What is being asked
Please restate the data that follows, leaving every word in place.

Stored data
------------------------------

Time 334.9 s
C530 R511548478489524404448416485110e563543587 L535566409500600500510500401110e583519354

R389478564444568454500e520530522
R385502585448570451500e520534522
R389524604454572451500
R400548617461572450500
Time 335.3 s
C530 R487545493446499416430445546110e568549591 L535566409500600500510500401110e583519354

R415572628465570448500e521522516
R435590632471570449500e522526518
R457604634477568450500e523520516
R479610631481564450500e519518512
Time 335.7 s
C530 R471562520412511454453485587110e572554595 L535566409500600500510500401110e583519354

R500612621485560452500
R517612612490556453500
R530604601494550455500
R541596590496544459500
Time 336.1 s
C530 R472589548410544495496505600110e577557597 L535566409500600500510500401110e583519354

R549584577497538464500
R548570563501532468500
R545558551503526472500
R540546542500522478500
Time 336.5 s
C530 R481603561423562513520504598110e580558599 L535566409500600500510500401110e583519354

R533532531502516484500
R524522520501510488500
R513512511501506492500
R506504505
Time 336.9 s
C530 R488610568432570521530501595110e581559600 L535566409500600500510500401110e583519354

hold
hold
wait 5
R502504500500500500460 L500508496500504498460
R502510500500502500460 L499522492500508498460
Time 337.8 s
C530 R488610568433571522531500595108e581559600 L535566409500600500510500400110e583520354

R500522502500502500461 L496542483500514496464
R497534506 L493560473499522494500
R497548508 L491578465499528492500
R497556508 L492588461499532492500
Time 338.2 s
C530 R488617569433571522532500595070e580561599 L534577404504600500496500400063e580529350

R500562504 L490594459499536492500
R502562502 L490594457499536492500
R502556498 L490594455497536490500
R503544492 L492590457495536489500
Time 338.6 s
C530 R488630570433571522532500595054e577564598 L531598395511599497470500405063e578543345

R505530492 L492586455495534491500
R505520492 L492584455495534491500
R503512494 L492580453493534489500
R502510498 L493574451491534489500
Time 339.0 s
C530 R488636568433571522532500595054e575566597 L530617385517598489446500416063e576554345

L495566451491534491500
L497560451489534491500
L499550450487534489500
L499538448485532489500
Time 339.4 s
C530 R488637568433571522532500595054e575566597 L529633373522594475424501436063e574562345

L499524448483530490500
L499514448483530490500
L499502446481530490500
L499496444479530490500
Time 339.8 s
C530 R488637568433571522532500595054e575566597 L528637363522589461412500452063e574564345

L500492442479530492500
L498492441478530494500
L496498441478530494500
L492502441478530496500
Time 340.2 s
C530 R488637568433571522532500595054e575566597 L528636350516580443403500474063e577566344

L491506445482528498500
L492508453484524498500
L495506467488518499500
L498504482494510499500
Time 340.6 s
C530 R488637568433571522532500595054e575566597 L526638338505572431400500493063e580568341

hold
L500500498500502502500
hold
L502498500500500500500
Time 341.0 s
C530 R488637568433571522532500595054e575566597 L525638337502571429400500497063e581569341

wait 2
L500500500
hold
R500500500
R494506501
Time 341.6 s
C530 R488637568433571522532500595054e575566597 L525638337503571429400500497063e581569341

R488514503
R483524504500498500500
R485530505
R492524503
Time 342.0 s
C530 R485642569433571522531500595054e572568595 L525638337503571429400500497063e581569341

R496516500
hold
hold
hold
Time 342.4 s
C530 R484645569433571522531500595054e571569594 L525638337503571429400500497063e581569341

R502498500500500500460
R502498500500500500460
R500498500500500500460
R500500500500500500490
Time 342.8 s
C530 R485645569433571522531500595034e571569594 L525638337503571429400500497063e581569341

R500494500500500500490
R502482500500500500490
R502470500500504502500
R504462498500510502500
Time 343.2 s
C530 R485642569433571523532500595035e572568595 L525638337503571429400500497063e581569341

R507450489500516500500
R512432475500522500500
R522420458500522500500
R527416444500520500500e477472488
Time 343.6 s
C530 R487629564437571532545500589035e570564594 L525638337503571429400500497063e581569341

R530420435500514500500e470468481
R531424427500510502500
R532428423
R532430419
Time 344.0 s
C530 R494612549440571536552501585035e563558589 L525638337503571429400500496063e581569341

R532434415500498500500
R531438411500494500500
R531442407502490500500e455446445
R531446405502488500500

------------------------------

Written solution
Time 334.9 s
C530 R511548478489524404448416485110e563543587 L535566409500600500510500401110e583519354

R389478564444568454500e520530522
R385502585448570451500e520534522
R389524604454572451500
R400548617461572450500
Time 335.3 s
C530 R487545493446499416430445546110e568549591 L535566409500600500510500401110e583519354

R415572628465570448500e521522516
R435590632471570449500e522526518
R457604634477568450500e523520516
R479610631481564450500e519518512
Time 335.7 s
C530 R471562520412511454453485587110e572554595 L535566409500600500510500401110e583519354

R500612621485560452500
R517612612490556453500
R530604601494550455500
R541596590496544459500
Time 336.1 s
C530 R472589548410544495496505600110e577557597 L535566409500600500510500401110e583519354

R549584577497538464500
R548570563501532468500
R545558551503526472500
R540546542500522478500
Time 336.5 s
C530 R481603561423562513520504598110e580558599 L535566409500600500510500401110e583519354

R533532531502516484500
R524522520501510488500
R513512511501506492500
R506504505
Time 336.9 s
C530 R488610568432570521530501595110e581559600 L535566409500600500510500401110e583519354

hold
hold
wait 5
R502504500500500500460 L500508496500504498460
R502510500500502500460 L499522492500508498460
Time 337.8 s
C530 R488610568433571522531500595108e581559600 L535566409500600500510500400110e583520354

R500522502500502500461 L496542483500514496464
R497534506 L493560473499522494500
R497548508 L491578465499528492500
R497556508 L492588461499532492500
Time 338.2 s
C530 R488617569433571522532500595070e580561599 L534577404504600500496500400063e580529350

R500562504 L490594459499536492500
R502562502 L490594457499536492500
R502556498 L490594455497536490500
R503544492 L492590457495536489500
Time 338.6 s
C530 R488630570433571522532500595054e577564598 L531598395511599497470500405063e578543345

R505530492 L492586455495534491500
R505520492 L492584455495534491500
R503512494 L492580453493534489500
R502510498 L493574451491534489500
Time 339.0 s
C530 R488636568433571522532500595054e575566597 L530617385517598489446500416063e576554345

L495566451491534491500
L497560451489534491500
L499550450487534489500
L499538448485532489500
Time 339.4 s
C530 R488637568433571522532500595054e575566597 L529633373522594475424501436063e574562345

L499524448483530490500
L499514448483530490500
L499502446481530490500
L499496444479530490500
Time 339.8 s
C530 R488637568433571522532500595054e575566597 L528637363522589461412500452063e574564345

L500492442479530492500
L498492441478530494500
L496498441478530494500
L492502441478530496500
Time 340.2 s
C530 R488637568433571522532500595054e575566597 L528636350516580443403500474063e577566344

L491506445482528498500
L492508453484524498500
L495506467488518499500
L498504482494510499500
Time 340.6 s
C530 R488637568433571522532500595054e575566597 L526638338505572431400500493063e580568341

hold
L500500498500502502500
hold
L502498500500500500500
Time 341.0 s
C530 R488637568433571522532500595054e575566597 L525638337502571429400500497063e581569341

wait 2
L500500500
hold
R500500500
R494506501
Time 341.6 s
C530 R488637568433571522532500595054e575566597 L525638337503571429400500497063e581569341

R488514503
R483524504500498500500
R485530505
R492524503
Time 342.0 s
C530 R485642569433571522531500595054e572568595 L525638337503571429400500497063e581569341

R496516500
hold
hold
hold
Time 342.4 s
C530 R484645569433571522531500595054e571569594 L525638337503571429400500497063e581569341

R502498500500500500460
R502498500500500500460
R500498500500500500460
R500500500500500500490
Time 342.8 s
C530 R485645569433571522531500595034e571569594 L525638337503571429400500497063e581569341

R500494500500500500490
R502482500500500500490
R502470500500504502500
R504462498500510502500
Time 343.2 s
C530 R485642569433571523532500595035e572568595 L525638337503571429400500497063e581569341

R507450489500516500500
R512432475500522500500
R522420458500522500500
R527416444500520500500e477472488
Time 343.6 s
C530 R487629564437571532545500589035e570564594 L525638337503571429400500497063e581569341

R530420435500514500500e470468481
R531424427500510502500
R532428423
R532430419
Time 344.0 s
C530 R494612549440571536552501585035e563558589 L525638337503571429400500496063e581569341

R532434415500498500500
R531438411500494500500
R531442407502490500500e455446445
R531446405502488500500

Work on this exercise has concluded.